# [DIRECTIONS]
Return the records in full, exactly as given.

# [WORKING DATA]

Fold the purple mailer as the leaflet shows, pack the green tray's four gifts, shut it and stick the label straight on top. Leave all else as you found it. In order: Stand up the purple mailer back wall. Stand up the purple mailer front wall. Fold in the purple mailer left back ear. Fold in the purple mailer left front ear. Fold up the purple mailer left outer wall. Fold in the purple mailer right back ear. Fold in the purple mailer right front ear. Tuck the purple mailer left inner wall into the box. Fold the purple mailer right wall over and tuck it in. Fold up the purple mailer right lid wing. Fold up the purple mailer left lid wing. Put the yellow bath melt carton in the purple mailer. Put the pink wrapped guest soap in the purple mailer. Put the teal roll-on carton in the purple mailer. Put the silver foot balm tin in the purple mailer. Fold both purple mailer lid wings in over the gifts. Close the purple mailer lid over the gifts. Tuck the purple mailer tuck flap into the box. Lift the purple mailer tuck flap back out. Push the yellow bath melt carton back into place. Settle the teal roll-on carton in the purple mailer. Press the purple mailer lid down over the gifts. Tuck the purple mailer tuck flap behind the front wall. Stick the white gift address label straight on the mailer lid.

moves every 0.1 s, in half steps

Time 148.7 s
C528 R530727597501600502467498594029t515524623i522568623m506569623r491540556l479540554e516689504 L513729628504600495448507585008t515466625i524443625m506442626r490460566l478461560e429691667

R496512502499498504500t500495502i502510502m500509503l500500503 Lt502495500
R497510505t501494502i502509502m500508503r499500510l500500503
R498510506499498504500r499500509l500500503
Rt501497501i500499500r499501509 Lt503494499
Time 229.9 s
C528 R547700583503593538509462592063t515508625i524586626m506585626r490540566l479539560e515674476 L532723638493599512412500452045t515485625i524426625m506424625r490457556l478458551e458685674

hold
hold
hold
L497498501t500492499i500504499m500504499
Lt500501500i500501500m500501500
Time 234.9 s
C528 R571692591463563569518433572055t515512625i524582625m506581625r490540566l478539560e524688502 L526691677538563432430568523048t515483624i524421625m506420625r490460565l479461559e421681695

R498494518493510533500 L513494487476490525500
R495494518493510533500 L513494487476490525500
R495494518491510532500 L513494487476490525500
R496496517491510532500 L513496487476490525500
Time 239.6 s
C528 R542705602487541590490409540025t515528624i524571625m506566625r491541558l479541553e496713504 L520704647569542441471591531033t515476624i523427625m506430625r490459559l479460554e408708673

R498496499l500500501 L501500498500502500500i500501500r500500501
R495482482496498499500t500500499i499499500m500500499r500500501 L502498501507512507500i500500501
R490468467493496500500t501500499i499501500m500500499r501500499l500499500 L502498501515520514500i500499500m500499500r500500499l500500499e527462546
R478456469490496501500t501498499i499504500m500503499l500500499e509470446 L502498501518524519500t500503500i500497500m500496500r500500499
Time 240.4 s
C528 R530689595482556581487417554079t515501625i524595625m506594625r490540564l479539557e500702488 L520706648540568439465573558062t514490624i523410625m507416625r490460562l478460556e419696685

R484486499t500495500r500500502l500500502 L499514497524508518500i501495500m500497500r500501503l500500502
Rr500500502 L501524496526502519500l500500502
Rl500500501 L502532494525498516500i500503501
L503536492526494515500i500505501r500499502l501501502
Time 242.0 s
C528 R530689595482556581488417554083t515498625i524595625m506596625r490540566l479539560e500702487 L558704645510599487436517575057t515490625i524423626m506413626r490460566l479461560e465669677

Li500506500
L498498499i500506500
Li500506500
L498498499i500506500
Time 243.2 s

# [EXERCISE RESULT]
Fold the purple mailer as the leaflet shows, pack the green tray's four gifts, shut it and stick the label straight on top. Leave all else as you found it. In order: Stand up the purple mailer back wall. Stand up the purple mailer front wall. Fold in the purple mailer left back ear. Fold in the purple mailer left front ear. Fold up the purple mailer left outer wall. Fold in the purple mailer right back ear. Fold in the purple mailer right front ear. Tuck the purple mailer left inner wall into the box. Fold the purple mailer right wall over and tuck it in. Fold up the purple mailer right lid wing. Fold up the purple mailer left lid wing. Put the yellow bath melt carton in the purple mailer. Put the pink wrapped guest soap in the purple mailer. Put the teal roll-on carton in the purple mailer. Put the silver foot balm tin in the purple mailer. Fold both purple mailer lid wings in over the gifts. Close the purple mailer lid over the gifts. Tuck the purple mailer tuck flap into the box. Lift the purple mailer tuck flap back out. Push the yellow bath melt carton back into place. Settle the teal roll-on carton in the purple mailer. Press the purple mailer lid down over the gifts. Tuck the purple mailer tuck flap behind the front wall. Stick the white gift address label straight on the mailer lid.

moves every 0.1 s, in half steps

Time 148.7 s
C528 R530727597501600502467498594029t515524623i522568623m506569623r491540556l479540554e516689504 L513729628504600495448507585008t515466625i524443625m506442626r490460566l478461560e429691667

R496512502499498504500t500495502i502510502m500509503l500500503 Lt502495500
R497510505t501494502i502509502m500508503r499500510l500500503
R498510506499498504500r499500509l500500503
Rt501497501i500499500r499501509 Lt503494499
Time 229.9 s
C528 R547700583503593538509462592063t515508625i524586626m506585626r490540566l479539560e515674476 L532723638493599512412500452045t515485625i524426625m506424625r490457556l478458551e458685674

hold
hold
hold
L497498501t500492499i500504499m500504499
Lt500501500i500501500m500501500
Time 234.9 s
C528 R571692591463563569518433572055t515512625i524582625m506581625r490540566l478539560e524688502 L526691677538563432430568523048t515483624i524421625m506420625r490460565l479461559e421681695

R498494518493510533500 L513494487476490525500
R495494518493510533500 L513494487476490525500
R495494518491510532500 L513494487476490525500
R496496517491510532500 L513496487476490525500
Time 239.6 s
C528 R542705602487541590490409540025t515528624i524571625m506566625r491541558l479541553e496713504 L520704647569542441471591531033t515476624i523427625m506430625r490459559l479460554e408708673

R498496499l500500501 L501500498500502500500i500501500r500500501
R495482482496498499500t500500499i499499500m500500499r500500501 L502498501507512507500i500500501
R490468467493496500500t501500499i499501500m500500499r501500499l500499500 L502498501515520514500i500499500m500499500r500500499l500500499e527462546
R478456469490496501500t501498499i499504500m500503499l500500499e509470446 L502498501518524519500t500503500i500497500m500496500r500500499
Time 240.4 s
C528 R530689595482556581487417554079t515501625i524595625m506594625r490540564l479539557e500702488 L520706648540568439465573558062t514490624i523410625m507416625r490460562l478460556e419696685

R484486499t500495500r500500502l500500502 L499514497524508518500i501495500m500497500r500501503l500500502
Rr500500502 L501524496526502519500l500500502
Rl500500501 L502532494525498516500i500503501
L503536492526494515500i500505501r500499502l501501502
Time 242.0 s
C528 R530689595482556581488417554083t515498625i524595625m506596625r490540566l479539560e500702487 L558704645510599487436517575057t515490625i524423626m506413626r490460566l479461560e465669677

Li500506500
L498498499i500506500
Li500506500
L498498499i500506500
Time 243.2 s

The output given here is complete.